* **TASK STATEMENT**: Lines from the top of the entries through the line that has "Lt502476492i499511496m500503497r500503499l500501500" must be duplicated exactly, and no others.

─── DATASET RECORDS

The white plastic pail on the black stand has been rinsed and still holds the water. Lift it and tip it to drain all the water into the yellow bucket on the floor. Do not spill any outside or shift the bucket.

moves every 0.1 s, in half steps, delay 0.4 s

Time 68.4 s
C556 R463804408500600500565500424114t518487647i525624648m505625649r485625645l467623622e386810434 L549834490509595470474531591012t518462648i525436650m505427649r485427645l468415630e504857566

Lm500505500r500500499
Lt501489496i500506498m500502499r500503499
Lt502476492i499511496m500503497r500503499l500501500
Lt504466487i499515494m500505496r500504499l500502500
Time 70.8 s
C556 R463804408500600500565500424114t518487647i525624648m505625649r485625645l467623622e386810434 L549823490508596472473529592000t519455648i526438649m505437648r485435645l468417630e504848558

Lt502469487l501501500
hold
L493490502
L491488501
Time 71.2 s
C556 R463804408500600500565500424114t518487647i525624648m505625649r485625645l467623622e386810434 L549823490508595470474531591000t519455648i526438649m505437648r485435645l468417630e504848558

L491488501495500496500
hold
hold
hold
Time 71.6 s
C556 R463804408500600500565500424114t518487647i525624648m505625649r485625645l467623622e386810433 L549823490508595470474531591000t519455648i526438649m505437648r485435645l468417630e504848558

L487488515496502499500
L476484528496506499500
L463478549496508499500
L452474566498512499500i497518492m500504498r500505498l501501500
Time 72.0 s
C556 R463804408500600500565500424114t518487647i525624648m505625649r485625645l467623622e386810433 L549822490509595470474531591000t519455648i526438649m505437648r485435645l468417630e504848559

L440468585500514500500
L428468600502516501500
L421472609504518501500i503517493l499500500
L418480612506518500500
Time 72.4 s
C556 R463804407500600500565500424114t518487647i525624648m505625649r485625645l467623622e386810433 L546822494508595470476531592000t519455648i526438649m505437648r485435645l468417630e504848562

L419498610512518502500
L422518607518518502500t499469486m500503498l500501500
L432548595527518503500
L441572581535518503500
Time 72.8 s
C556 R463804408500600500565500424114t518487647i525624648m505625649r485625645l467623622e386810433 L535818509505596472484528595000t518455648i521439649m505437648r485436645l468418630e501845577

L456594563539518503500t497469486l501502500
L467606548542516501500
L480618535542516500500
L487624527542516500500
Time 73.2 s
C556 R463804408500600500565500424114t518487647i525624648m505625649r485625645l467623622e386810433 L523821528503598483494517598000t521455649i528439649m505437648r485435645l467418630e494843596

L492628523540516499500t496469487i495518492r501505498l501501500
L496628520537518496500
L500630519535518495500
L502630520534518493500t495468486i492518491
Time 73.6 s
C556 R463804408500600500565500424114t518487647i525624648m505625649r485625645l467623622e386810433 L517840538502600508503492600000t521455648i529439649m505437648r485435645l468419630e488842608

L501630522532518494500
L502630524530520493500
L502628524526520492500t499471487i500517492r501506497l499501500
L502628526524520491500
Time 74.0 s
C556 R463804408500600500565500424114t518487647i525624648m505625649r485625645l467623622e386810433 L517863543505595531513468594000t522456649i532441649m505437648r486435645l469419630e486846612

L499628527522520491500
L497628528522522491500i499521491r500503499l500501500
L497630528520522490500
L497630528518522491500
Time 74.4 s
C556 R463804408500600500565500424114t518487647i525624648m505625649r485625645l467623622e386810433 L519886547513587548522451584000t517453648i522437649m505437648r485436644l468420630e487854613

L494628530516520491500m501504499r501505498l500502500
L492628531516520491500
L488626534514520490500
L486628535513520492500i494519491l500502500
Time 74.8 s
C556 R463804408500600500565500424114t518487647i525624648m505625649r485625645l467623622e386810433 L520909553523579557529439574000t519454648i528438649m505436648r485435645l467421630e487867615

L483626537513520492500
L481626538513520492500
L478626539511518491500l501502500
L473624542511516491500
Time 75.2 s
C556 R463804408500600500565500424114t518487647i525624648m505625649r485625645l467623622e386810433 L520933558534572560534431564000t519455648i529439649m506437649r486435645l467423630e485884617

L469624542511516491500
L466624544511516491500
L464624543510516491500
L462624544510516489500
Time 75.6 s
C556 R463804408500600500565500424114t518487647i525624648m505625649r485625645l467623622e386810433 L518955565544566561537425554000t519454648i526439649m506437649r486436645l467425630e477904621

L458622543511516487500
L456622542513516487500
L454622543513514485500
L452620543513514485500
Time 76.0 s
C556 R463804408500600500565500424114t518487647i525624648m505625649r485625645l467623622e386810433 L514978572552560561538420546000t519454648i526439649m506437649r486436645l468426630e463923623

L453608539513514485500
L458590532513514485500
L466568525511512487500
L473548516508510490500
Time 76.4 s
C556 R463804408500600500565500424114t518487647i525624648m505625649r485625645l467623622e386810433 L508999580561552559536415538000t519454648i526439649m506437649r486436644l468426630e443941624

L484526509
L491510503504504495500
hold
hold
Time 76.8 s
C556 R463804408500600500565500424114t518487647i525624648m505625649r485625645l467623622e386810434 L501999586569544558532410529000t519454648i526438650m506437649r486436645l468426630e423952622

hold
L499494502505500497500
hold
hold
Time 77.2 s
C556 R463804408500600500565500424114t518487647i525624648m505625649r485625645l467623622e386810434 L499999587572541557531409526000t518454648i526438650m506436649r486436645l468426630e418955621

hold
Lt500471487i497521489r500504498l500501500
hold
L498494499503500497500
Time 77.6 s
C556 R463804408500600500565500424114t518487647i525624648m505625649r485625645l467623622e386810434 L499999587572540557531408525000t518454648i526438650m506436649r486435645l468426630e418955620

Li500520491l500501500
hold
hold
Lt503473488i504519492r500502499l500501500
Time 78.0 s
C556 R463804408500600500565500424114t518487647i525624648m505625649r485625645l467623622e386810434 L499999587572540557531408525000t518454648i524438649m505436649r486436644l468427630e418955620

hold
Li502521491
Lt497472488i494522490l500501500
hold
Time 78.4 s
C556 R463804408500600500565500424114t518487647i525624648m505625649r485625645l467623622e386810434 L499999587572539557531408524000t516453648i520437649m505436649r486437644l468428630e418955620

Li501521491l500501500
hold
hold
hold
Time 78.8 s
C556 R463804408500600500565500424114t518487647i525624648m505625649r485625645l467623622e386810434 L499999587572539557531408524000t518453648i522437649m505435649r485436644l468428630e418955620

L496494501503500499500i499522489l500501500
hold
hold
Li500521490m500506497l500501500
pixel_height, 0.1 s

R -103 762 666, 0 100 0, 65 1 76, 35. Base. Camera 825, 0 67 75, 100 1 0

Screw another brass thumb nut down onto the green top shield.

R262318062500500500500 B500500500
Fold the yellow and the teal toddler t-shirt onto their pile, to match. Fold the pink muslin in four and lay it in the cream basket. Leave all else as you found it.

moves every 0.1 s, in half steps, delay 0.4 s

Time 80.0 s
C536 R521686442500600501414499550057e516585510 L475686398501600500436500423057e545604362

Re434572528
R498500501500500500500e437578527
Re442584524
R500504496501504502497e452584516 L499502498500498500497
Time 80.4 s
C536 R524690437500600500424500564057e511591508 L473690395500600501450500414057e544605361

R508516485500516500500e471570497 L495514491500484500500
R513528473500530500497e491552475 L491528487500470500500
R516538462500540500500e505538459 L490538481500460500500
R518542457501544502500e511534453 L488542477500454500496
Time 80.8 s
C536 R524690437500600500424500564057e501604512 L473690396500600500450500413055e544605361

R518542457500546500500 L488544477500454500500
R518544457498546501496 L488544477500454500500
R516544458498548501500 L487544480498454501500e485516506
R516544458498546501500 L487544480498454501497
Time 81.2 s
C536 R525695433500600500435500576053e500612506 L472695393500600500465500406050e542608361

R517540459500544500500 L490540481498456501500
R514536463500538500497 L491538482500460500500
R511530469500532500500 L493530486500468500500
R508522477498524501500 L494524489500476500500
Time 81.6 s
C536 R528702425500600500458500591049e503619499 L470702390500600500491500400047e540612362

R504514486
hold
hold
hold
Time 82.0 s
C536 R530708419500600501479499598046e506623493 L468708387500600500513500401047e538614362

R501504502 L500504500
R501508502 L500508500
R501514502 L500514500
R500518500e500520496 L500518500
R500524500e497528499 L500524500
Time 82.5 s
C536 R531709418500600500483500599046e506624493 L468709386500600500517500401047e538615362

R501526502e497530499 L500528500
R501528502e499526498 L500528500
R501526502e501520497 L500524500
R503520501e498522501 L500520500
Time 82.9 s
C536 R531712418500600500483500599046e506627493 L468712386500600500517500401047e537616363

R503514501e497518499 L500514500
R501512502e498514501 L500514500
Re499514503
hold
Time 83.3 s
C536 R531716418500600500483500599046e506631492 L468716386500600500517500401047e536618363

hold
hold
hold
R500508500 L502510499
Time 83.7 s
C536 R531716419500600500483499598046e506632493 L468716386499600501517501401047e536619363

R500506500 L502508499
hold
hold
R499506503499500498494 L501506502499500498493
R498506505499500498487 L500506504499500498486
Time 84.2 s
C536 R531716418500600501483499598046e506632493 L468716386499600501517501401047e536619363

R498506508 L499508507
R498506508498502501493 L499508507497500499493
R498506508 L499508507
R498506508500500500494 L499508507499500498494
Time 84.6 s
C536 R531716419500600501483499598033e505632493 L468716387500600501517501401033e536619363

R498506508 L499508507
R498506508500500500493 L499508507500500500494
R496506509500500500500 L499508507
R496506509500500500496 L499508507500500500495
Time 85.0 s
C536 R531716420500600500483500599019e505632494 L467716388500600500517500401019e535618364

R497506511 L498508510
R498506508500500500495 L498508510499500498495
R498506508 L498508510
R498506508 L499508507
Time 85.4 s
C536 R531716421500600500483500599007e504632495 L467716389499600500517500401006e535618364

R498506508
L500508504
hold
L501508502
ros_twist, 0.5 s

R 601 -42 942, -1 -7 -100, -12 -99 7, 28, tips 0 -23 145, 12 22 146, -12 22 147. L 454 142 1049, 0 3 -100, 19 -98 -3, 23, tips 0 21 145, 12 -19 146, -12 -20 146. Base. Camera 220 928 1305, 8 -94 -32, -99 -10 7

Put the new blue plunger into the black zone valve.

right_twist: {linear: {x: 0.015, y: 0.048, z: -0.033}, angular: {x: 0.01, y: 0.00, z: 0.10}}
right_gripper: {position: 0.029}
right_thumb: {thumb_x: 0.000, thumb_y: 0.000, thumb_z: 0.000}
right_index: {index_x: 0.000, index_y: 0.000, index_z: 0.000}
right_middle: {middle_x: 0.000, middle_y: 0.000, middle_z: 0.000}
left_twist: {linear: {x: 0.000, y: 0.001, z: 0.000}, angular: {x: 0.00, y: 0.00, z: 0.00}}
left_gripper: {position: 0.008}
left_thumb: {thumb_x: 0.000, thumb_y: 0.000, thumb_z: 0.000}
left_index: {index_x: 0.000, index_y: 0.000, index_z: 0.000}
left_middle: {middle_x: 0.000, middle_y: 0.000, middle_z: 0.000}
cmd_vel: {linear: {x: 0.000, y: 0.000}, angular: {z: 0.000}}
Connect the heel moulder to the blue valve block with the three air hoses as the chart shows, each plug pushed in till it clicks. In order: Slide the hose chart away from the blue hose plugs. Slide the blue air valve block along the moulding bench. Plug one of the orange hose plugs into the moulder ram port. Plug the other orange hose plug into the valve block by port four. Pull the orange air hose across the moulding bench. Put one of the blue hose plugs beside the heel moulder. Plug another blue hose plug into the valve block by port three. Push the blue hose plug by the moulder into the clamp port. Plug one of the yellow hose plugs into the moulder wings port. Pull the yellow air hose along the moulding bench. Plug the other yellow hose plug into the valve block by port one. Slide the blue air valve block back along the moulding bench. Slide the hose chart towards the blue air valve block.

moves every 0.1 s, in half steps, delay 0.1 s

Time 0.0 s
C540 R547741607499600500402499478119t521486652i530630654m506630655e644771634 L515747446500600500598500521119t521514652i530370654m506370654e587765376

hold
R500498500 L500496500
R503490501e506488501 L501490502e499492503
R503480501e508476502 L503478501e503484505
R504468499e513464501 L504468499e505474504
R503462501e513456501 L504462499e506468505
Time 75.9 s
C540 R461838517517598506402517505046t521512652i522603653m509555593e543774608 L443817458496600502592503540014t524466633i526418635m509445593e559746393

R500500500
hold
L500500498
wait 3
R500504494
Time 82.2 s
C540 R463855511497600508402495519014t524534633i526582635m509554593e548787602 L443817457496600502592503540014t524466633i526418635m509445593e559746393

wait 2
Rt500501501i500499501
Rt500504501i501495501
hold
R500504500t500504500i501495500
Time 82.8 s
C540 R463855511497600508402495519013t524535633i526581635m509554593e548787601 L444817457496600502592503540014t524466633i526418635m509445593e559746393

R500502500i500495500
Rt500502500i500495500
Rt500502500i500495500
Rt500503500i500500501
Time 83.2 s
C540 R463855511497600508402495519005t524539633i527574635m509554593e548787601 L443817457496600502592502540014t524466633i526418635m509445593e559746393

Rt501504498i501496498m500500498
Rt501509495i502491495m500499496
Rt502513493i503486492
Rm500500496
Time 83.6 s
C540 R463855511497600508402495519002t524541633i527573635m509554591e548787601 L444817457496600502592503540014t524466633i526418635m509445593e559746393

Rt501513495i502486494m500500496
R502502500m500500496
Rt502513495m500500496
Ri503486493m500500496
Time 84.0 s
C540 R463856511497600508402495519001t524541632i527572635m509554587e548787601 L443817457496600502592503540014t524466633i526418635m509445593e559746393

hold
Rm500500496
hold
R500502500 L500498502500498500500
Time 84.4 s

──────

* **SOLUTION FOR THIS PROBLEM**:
The white plastic pail on the black stand has been rinsed and still holds the water. Lift it and tip it to drain all the water into the yellow bucket on the floor. Do not spill any outside or shift the bucket.

moves every 0.1 s, in half steps, delay 0.4 s

Time 68.4 s
C556 R463804408500600500565500424114t518487647i525624648m505625649r485625645l467623622e386810434 L549834490509595470474531591012t518462648i525436650m505427649r485427645l468415630e504857566

Lm500505500r500500499
Lt501489496i500506498m500502499r500503499
Lt502476492i499511496m500503497r500503499l500501500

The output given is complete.